Each piece in the choir’s repertoire illuminates some aspect of life in the Sephardic communities of yore and also carries the stories of those who took the songs with them after the expulsion from Spain. “Arvoles Yoran Por Luvias,” for example, a cry of longing by a lover leaving on a journey, was sung by Sephardic Jews during the Holocaust as they boarded trains bound for concentration camps, Ortasse said. When the choir performs the song, lyrics like, “What will become of me?” follow the recorded screech of a train on its tracks. 

Music makes the strongest case for the preservation of Sephardic culture, Ortasse believes. 

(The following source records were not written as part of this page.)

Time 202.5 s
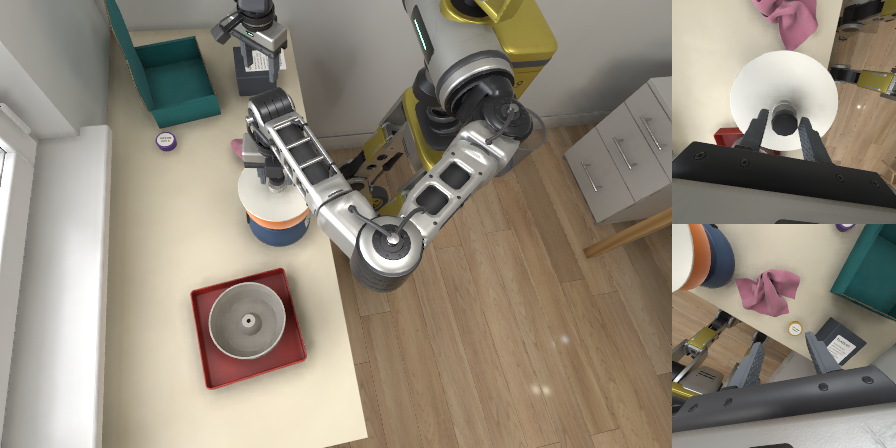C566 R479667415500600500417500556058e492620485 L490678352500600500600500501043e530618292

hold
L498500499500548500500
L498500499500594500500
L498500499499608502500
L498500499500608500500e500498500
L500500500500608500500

“Music transcends,” he said. “Music, art — these are the things that everybody can relate to. You don’t have to be Italian to enjoy an Italian opera.”

Margarita Kligerman had “no idea what Ladino was, what Sephardic was,” when she joined the choir 12 years ago, she said. But the native of Tashkent, Uzbekistan, recognized what she calls “the Jewish soul.”

“I fell in love with the music. I’m Ashkenazi, but music is music; it doesn’t matter what I am,” Kligerman said. “When I stand on the stage and sing, I see people’s eyes looking at us, hungry for something spiritual in the music. People who come to one concert follow us to the next concert. We’re all so different; we come from different countries, speak different languages. But this is what we have in common — love for this music.”

Ortasse hopes to send the choir on the road someday, traveling with musicians, artists and performers to showcase the flavors of Sephardic Judaism. “My goal is to not let it die,” he said. “It’s not just a song or a language — it’s a way of life.”